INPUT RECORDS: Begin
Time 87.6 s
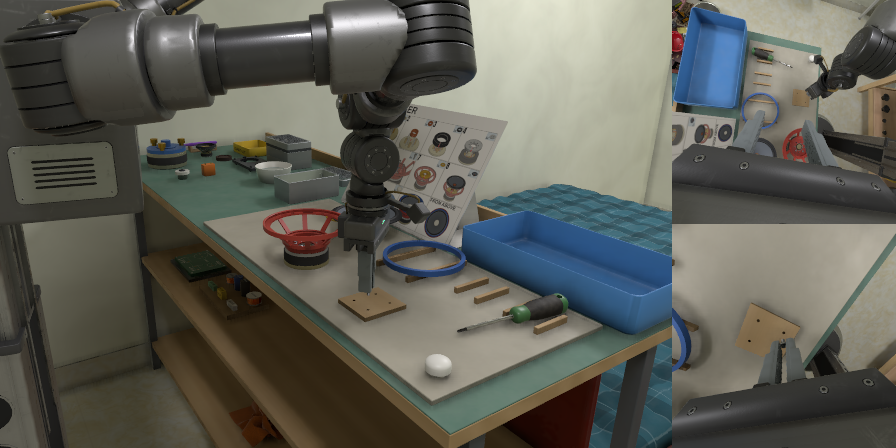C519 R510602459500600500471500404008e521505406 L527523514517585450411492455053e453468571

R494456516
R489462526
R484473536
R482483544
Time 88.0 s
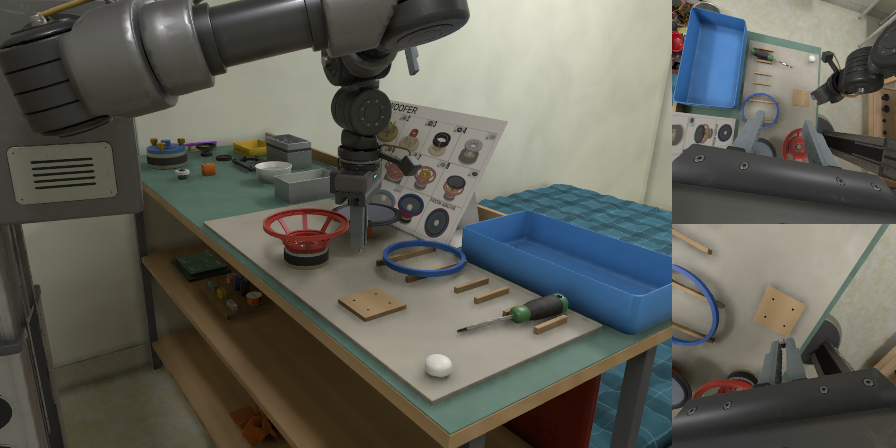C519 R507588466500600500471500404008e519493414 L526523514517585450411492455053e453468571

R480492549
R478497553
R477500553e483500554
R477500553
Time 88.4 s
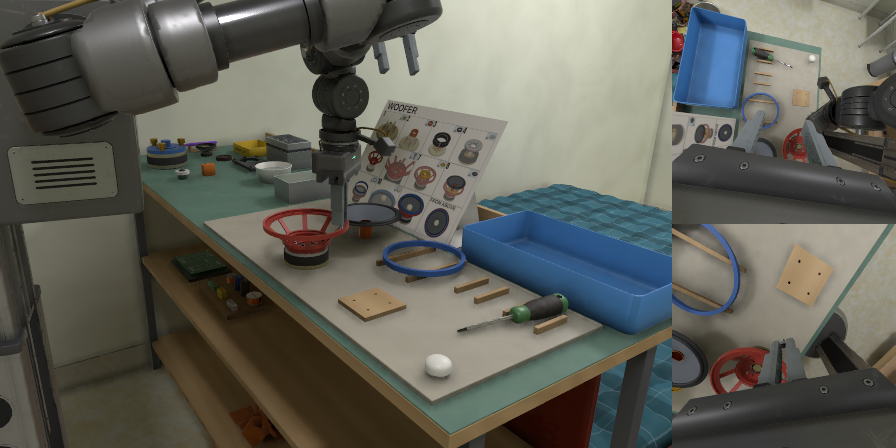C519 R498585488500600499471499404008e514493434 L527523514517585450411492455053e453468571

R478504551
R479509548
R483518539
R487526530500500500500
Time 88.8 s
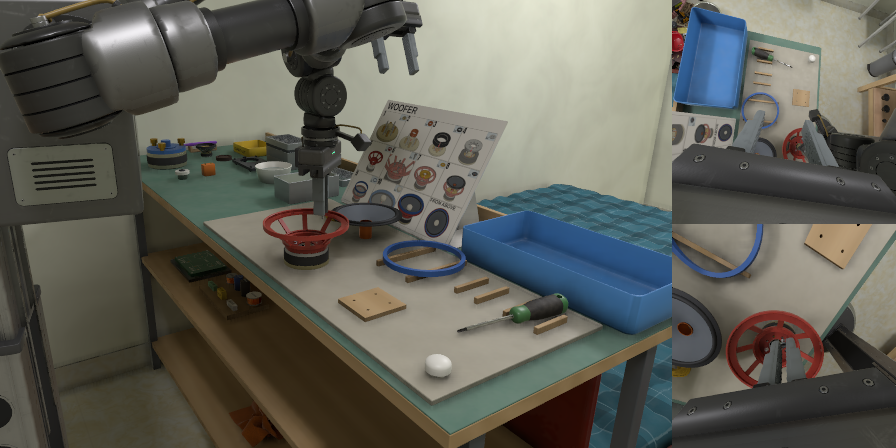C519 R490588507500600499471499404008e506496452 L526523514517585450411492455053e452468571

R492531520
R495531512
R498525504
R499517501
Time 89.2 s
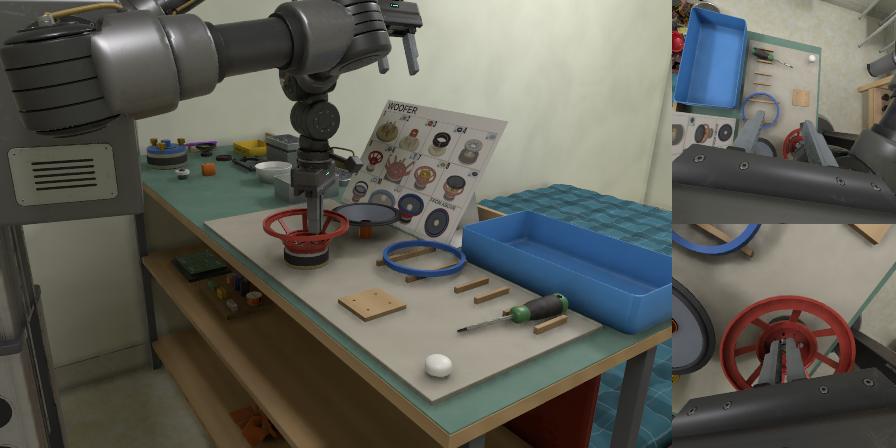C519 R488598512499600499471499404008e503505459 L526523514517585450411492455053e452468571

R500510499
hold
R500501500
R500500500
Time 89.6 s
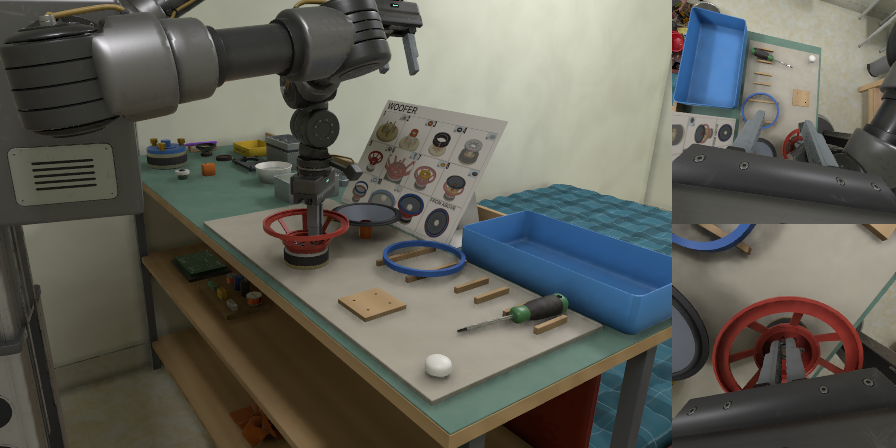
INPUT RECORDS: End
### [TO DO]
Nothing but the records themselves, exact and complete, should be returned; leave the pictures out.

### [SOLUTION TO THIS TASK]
Time 87.6 s
C519 R510602459500600500471500404008e521505406 L527523514517585450411492455053e453468571

R494456516
R489462526
R484473536
R482483544
Time 88.0 s
C519 R507588466500600500471500404008e519493414 L526523514517585450411492455053e453468571

R480492549
R478497553
R477500553e483500554
R477500553
Time 88.4 s
C519 R498585488500600499471499404008e514493434 L527523514517585450411492455053e453468571

R478504551
R479509548
R483518539
R487526530500500500500
Time 88.8 s
C519 R490588507500600499471499404008e506496452 L526523514517585450411492455053e452468571

R492531520
R495531512
R498525504
R499517501
Time 89.2 s
C519 R488598512499600499471499404008e503505459 L526523514517585450411492455053e452468571

R500510499
hold
R500501500
R500500500
Time 89.6 s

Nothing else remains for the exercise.